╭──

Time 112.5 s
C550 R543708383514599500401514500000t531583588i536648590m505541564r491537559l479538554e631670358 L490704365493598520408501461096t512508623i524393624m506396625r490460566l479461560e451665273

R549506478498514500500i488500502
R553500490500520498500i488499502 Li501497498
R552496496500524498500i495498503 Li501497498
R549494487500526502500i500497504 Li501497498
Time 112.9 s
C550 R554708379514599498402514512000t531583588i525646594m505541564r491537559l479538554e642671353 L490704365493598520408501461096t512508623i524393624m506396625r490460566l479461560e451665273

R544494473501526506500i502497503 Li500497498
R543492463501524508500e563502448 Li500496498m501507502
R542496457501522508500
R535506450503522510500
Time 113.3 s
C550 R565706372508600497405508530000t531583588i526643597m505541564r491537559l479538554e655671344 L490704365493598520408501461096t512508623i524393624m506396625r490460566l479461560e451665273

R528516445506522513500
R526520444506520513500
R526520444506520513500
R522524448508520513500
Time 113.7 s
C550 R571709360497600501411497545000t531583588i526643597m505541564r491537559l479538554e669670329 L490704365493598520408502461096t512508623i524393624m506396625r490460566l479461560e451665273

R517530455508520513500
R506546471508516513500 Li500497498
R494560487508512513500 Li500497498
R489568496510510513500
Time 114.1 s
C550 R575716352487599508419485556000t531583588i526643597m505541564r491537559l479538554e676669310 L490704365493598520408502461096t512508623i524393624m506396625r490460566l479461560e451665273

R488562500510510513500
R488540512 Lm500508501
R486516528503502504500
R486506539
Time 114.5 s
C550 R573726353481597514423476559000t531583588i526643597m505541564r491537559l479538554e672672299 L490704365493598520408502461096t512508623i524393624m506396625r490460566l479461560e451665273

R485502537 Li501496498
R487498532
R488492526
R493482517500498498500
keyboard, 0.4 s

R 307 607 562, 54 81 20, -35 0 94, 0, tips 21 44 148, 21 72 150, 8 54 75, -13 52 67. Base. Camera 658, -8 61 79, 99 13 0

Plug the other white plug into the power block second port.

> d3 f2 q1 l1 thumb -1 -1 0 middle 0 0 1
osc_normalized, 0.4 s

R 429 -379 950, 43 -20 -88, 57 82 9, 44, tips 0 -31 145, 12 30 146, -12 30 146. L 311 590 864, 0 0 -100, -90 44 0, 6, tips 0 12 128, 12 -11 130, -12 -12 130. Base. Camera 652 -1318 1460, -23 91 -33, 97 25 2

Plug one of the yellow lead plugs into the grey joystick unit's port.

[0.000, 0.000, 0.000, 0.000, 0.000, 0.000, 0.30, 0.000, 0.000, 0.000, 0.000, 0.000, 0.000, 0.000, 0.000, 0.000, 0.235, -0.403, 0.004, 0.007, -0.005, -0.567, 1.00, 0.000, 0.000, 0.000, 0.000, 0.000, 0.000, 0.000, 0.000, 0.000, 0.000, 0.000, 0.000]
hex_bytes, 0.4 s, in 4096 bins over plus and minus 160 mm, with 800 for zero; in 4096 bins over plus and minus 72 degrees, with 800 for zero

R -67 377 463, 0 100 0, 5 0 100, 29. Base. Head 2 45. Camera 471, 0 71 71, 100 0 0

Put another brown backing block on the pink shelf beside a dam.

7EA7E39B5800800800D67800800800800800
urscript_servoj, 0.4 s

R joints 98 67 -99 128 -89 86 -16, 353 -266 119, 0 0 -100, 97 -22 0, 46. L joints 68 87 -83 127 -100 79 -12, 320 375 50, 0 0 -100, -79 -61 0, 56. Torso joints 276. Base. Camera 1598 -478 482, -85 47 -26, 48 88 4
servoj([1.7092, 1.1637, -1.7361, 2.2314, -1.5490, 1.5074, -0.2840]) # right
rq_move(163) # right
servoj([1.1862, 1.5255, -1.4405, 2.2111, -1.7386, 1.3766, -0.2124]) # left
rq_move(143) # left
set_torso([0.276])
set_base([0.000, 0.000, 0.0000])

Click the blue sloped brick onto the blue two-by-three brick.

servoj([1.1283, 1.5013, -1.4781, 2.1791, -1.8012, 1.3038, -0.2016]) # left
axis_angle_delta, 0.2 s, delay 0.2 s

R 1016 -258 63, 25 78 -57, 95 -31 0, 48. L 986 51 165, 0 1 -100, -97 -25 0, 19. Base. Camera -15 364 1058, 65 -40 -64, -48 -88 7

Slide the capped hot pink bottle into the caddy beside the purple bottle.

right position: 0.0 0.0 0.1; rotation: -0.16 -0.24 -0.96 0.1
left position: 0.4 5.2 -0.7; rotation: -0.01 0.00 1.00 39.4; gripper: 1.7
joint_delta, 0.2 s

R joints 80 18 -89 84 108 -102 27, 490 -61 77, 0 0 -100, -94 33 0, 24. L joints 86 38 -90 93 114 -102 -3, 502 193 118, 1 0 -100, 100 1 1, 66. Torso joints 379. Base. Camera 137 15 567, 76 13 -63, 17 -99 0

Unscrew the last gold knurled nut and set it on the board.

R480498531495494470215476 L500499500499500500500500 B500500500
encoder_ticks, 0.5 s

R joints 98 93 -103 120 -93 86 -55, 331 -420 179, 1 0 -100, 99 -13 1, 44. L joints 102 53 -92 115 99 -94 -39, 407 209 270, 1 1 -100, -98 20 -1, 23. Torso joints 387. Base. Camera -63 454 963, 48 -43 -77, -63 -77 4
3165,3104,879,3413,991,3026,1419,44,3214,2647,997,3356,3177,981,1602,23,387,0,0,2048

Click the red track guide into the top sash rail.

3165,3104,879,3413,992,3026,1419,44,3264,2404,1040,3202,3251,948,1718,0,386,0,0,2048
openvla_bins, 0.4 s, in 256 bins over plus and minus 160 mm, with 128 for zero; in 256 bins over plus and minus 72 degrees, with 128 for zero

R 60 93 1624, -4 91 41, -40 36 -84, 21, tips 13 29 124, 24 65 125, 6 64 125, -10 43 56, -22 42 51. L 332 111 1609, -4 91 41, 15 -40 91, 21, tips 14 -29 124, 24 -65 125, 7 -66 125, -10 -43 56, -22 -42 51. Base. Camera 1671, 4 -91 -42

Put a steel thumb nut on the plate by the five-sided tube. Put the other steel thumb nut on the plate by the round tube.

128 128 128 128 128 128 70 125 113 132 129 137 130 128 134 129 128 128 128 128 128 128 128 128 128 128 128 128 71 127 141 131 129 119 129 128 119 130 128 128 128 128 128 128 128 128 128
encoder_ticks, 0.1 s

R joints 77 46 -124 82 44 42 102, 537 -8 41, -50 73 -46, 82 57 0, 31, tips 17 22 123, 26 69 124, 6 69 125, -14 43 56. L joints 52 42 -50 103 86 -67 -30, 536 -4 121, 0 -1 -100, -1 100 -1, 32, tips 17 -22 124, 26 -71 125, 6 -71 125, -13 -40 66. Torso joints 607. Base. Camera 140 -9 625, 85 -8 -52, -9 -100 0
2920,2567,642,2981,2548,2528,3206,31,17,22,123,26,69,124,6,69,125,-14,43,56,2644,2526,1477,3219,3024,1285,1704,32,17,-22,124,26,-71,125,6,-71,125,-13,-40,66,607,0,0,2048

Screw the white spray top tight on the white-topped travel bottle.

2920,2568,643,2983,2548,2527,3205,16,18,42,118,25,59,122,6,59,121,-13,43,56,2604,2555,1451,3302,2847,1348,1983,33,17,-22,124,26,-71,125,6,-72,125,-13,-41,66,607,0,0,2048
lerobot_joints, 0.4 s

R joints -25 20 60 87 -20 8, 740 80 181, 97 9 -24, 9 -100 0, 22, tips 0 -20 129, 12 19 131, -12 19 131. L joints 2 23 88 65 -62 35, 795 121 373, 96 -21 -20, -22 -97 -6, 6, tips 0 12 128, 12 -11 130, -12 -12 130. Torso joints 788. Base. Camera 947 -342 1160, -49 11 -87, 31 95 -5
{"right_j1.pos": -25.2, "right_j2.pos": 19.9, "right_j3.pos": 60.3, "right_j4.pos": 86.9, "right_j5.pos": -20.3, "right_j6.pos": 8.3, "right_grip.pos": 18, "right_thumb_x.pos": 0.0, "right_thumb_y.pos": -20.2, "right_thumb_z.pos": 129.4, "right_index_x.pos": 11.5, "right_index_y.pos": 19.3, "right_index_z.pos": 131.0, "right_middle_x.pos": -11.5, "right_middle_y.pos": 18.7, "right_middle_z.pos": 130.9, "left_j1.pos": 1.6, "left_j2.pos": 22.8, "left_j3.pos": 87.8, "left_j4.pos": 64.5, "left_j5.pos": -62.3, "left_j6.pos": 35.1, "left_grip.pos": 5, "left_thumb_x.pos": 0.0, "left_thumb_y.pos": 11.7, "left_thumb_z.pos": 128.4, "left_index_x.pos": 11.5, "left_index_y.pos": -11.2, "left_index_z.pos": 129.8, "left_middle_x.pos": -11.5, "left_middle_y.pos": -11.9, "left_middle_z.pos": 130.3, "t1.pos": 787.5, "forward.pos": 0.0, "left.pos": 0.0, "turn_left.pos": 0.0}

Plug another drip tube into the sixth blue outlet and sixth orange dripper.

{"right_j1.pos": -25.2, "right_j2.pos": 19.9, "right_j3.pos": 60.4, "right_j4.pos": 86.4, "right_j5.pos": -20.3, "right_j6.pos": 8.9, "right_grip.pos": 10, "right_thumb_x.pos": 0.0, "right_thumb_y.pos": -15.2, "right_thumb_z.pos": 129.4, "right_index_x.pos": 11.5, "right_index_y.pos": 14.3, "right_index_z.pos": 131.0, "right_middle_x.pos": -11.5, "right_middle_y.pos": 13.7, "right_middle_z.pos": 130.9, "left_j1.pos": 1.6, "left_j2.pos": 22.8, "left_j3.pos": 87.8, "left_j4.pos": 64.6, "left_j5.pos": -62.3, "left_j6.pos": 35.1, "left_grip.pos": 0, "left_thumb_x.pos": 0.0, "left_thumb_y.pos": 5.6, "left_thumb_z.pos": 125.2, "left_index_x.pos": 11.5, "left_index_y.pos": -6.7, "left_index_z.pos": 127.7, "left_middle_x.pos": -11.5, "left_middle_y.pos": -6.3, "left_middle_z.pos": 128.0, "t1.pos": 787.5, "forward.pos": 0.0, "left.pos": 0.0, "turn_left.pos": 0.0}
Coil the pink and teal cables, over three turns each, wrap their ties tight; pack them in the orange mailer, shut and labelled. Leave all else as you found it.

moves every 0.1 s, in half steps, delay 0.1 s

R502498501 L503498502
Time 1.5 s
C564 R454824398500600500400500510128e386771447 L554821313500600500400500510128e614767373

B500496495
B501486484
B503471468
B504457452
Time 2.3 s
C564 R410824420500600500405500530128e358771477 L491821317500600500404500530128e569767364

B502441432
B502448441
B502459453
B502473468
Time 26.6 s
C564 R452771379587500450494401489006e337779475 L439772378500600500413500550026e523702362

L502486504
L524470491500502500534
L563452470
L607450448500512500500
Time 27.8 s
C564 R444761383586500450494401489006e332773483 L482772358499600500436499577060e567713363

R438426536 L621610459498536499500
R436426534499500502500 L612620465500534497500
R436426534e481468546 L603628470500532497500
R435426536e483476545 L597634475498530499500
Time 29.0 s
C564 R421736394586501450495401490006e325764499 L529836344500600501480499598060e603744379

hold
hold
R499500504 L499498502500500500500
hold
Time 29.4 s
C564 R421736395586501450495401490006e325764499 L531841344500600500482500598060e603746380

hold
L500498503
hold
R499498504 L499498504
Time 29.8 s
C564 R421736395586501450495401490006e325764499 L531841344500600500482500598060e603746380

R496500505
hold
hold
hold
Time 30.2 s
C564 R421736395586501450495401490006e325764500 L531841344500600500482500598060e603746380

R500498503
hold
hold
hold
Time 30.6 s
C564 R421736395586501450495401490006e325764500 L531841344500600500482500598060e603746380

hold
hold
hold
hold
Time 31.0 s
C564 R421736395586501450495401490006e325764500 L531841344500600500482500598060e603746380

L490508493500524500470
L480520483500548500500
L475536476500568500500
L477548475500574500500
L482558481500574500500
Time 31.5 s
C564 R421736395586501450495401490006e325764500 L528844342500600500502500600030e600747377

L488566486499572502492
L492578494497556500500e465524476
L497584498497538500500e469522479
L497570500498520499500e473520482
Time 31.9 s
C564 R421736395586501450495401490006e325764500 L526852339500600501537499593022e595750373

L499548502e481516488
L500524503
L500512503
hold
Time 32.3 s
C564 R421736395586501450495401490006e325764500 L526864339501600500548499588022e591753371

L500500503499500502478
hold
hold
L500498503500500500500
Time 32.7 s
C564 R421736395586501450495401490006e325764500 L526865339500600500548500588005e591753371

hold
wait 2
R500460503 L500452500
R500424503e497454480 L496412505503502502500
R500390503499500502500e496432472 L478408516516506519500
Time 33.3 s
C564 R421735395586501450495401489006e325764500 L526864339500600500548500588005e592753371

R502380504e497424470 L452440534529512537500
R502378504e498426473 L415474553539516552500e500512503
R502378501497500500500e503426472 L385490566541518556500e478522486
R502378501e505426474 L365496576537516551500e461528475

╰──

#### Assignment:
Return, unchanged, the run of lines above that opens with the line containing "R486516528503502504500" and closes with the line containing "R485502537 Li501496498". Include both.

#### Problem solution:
R486516528503502504500
R486506539
Time 114.5 s
C550 R573726353481597514423476559000t531583588i526643597m505541564r491537559l479538554e672672299 L490704365493598520408502461096t512508623i524393624m506396625r490460566l479461560e451665273

R485502537 Li501496498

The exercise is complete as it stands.